Schermaglie sanguinose al confine si sono verificate nel 2008, nel 2010, nel 2012, nel 2014 e nel 2016. L’attuale tensione al confine è ulteriormente esacerbata dalla particolare problematicità del teatro mediorientale e mediterraneo, che negli ultimi anni ha conosciuto una fluida evoluzione sul fronte siriano ed è stato perturbato dal crescente attivismo della Turchia di Recep Tayyip Erdogan.
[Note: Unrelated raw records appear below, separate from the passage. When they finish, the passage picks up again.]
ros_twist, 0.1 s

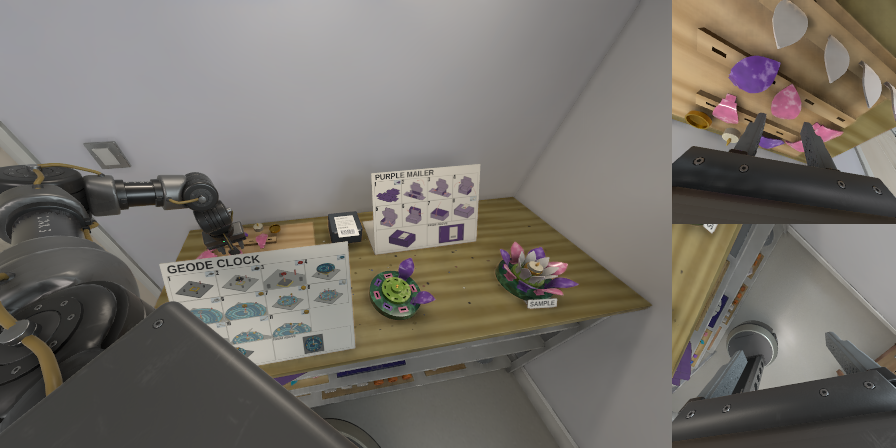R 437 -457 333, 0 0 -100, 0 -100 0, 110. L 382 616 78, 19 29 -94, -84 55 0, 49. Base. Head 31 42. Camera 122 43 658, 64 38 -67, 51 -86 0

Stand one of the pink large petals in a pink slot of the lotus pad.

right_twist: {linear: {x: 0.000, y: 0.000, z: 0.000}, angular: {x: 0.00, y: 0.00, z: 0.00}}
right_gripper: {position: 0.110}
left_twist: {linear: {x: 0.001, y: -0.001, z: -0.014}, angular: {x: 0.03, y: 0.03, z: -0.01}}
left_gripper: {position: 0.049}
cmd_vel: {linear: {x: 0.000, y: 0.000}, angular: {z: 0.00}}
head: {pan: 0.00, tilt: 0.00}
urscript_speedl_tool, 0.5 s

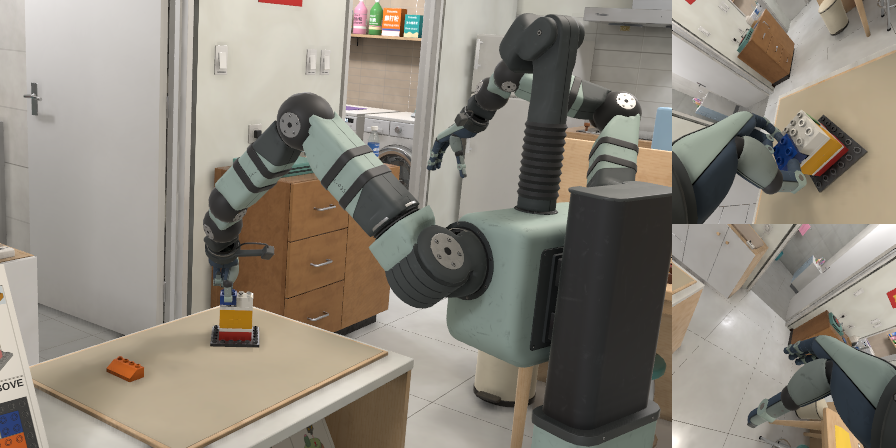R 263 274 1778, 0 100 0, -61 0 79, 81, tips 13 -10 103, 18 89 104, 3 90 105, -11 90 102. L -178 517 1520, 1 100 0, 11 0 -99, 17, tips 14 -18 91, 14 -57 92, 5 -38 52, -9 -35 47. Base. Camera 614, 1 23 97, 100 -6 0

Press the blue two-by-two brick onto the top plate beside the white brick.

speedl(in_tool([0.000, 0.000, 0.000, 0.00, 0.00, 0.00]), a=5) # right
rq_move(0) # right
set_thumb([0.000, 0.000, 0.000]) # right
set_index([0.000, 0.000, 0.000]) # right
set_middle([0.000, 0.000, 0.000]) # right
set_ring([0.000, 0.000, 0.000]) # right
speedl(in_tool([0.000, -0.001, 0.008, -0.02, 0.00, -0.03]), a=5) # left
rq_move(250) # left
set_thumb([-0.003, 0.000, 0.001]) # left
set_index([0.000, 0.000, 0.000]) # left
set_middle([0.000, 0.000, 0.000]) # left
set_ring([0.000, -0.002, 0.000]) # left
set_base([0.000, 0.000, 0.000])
Terre come il Nagorno-Karabakh rischiano di essere a lungo oggetto di battaglie e di fiammate improvvise fino a che i centri decisionali delle questioni geopolitiche saranno esterni alle capitali coinvolte.
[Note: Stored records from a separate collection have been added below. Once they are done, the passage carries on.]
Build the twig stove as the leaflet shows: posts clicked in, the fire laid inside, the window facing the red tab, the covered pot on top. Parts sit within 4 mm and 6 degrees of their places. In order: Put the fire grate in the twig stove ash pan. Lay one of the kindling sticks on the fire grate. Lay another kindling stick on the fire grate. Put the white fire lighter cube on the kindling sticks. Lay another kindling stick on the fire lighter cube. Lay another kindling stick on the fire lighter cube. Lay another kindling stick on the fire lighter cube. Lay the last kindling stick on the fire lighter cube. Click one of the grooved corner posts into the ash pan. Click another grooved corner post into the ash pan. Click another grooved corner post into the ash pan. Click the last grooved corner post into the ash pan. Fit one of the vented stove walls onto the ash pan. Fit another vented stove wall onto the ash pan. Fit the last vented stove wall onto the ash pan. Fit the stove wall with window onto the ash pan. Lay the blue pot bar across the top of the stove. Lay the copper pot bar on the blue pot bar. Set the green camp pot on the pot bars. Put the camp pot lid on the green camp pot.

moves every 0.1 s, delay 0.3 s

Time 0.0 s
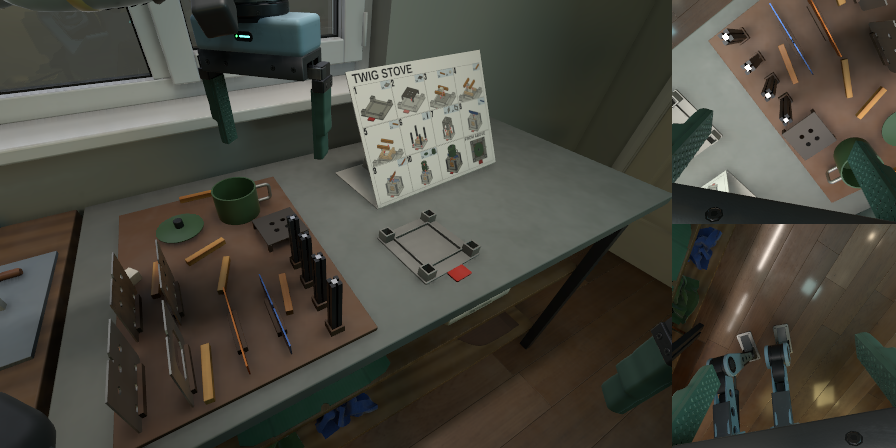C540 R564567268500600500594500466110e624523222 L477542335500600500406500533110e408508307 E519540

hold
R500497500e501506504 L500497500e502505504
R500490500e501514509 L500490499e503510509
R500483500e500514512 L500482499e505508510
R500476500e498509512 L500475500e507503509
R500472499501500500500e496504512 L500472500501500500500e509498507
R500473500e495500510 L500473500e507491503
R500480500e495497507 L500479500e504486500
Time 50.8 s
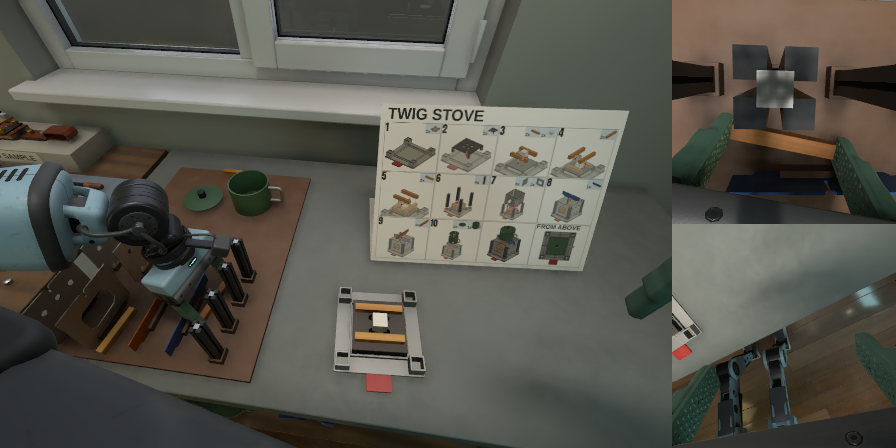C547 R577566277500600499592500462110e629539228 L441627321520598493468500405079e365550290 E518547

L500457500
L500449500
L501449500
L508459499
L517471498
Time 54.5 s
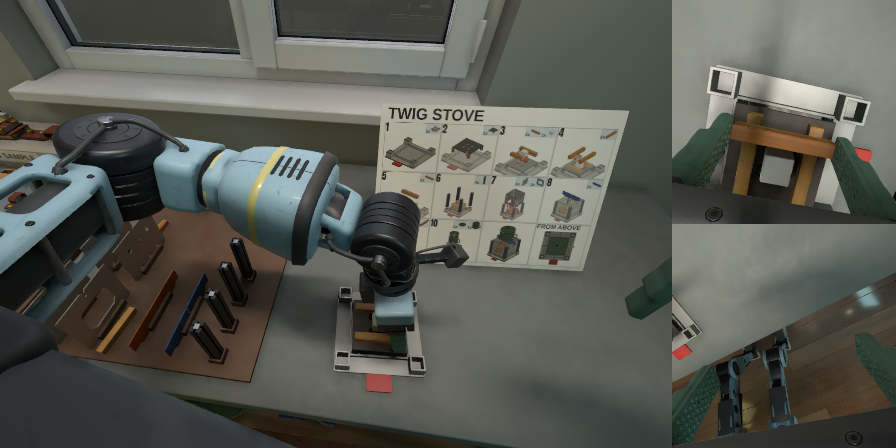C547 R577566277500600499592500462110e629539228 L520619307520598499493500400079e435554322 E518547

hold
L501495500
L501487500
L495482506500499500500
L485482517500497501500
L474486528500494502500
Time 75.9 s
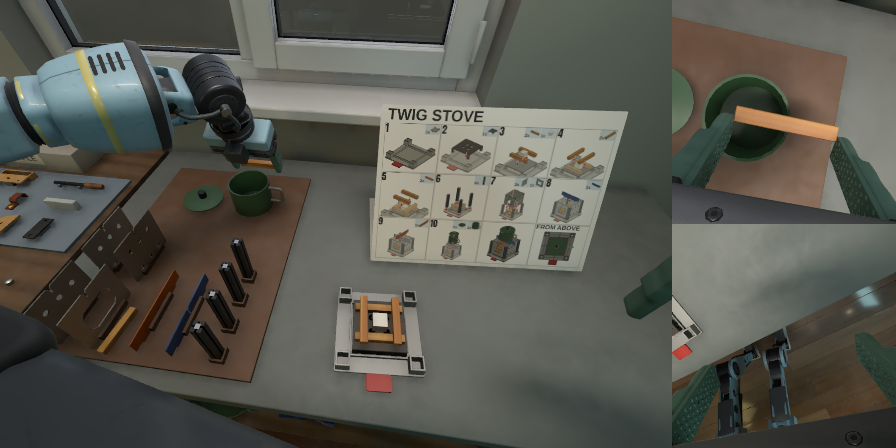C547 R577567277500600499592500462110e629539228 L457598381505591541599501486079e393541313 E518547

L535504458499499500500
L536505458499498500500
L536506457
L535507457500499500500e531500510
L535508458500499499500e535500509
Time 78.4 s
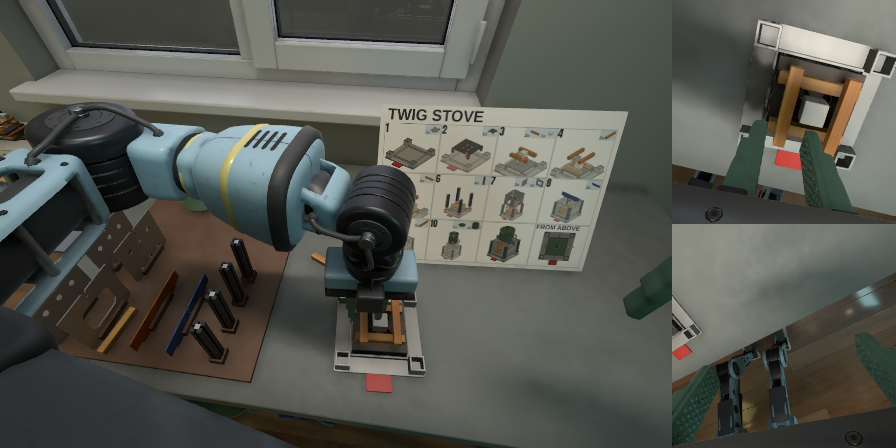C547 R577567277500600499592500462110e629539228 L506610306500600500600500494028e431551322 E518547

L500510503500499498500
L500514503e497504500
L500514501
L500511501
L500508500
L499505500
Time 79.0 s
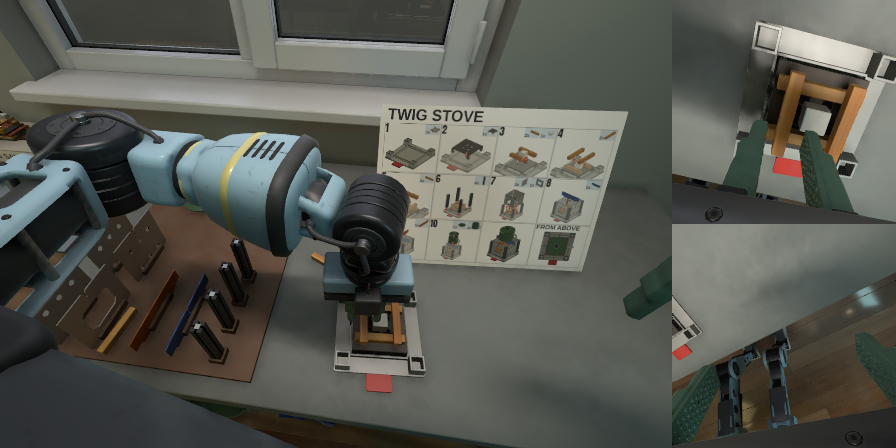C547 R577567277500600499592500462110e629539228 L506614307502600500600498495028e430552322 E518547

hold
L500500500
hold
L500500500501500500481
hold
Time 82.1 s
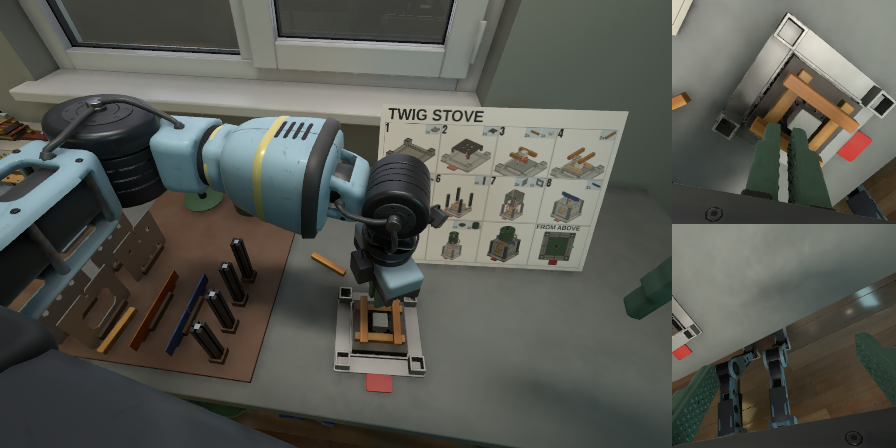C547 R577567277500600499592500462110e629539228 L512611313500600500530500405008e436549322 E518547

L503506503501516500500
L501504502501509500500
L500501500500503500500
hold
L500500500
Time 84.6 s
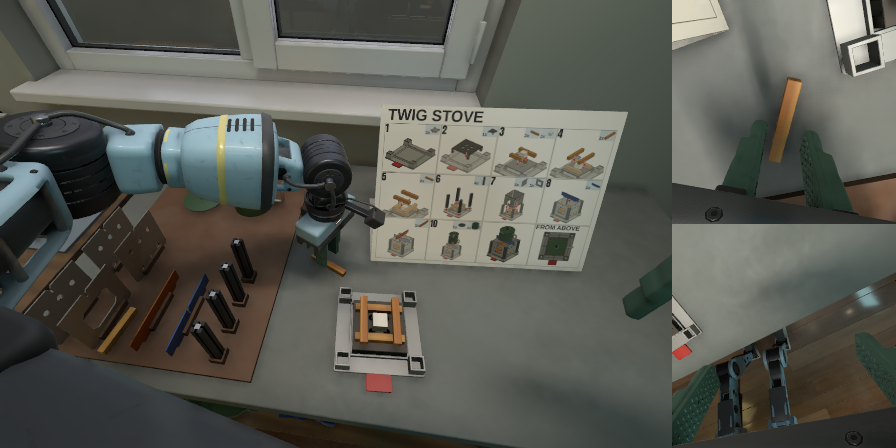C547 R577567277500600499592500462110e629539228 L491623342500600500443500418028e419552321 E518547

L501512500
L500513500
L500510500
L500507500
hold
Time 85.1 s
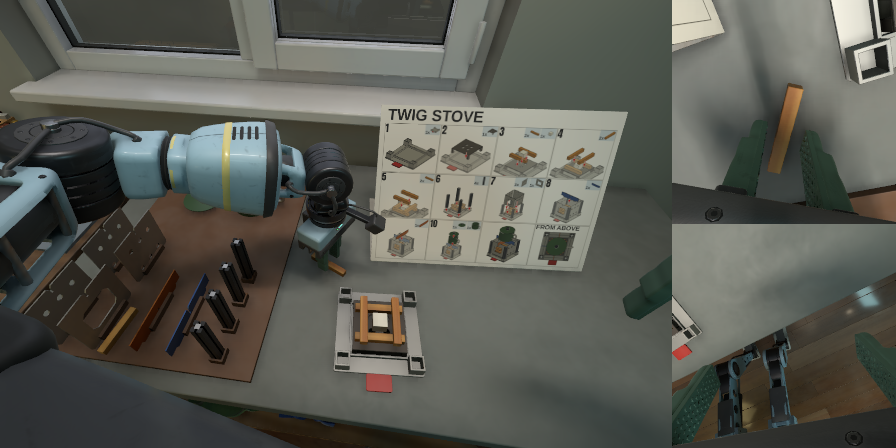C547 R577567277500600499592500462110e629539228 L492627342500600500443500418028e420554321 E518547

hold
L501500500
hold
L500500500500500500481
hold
L’escalation del conflitto ha riportato alla mente antiche e mai sopite rivalità, il sangue è tornato a scorrere laddove civiltà diverse si sono confrontate, in diversi casi scontrate, ma hanno, soprattutto, convissuto portando a un incontro di culture annullato nella retorica bellicista del presente.
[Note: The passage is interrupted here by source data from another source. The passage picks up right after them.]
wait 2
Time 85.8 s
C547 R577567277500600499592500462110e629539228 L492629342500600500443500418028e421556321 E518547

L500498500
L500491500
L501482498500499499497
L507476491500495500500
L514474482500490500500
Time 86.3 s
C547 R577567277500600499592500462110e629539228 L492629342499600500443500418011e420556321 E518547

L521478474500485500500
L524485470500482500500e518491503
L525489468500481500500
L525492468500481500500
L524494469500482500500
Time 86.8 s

Nel 2020 l’Azerbaijan è passato all’offensiva negli ultimi giorni di settembre su iniziativa del comandante in capo e presidente Ilham Allyiev per riconquistare i distetti ritenuti ex lege soggetti alla giurisdizione di Baku. Contro l’Azerbaijan l’Armenia e la repubblica dell’Artsakh hanno schierato unità regolari e miliziani, proponendo una mobilitazione popolare per difendere le terre che ritenevano di loro legittima sovranità, mentre a fianco delle truppe azere si sono schierate unità legate ai miliziani filoturchi operanti nel teatro siriano.
Il conflitto è durato circa quarantacinque giorni, fino al 10 novembre successivo, ed è stato contraddistinto da una sostanziale vittoria azera al momento del “cessate il fuoco” mediato dal ministro degli Esteri russo Sergej Lavrov. Forte della superiorità numerica, degli armamenti avanzati forniti da Turchia e Israele, dell’effetto-sorpresa e dell’azione di tecniche innovative come i “droni killer” usati contro postazioni fisse, carri armati e truppe nemiche le truppe di Baku hanno occupato sette distretti del Nagorno-Karabakh.
In particolare, sotto controllo di Baku sono caduti la porzione nord orientale dell’Artsakh (villaggi di Talish e Mataghis) facente parte della regione di Martakert, buona parte della regione di Hadrut e, come pezzo pregiato, circa metà della regione di Shushi compreso il suo capoluogo. Il conflitto ha segnato anche l’esodo dei cristiani armeni dai territori occupati da Baku; inoltre, bombardamenti hanno colpito il capoluogo dell’Artsakh Stepanakert e, nel fuoco incrociato, sono stati danneggiati sia il monumento nazionale dei cristiani armeni, la Cattedrale del Cristo Salvatore di Ġazančec’oc’ bombardata dalle forze azere, che la moschea di Gäncä bombardata il 9 ottobre dalle forze armene. La fine del confitto si è accompagnata a tentativi di riconciliazione sistemica tra Baku e Erevan che cercano un modus vivendi per evitare che, in futuro, il Caucaso meridionale torni nuovamente a farsi incandescente. Può una tregua reggere sul lungo periodo? Ogni previsione è azzardata quando si parla del Nagorno-Karabakh. Terra destinata dalla storia ad essere contesa e epicentro di guerre di confine.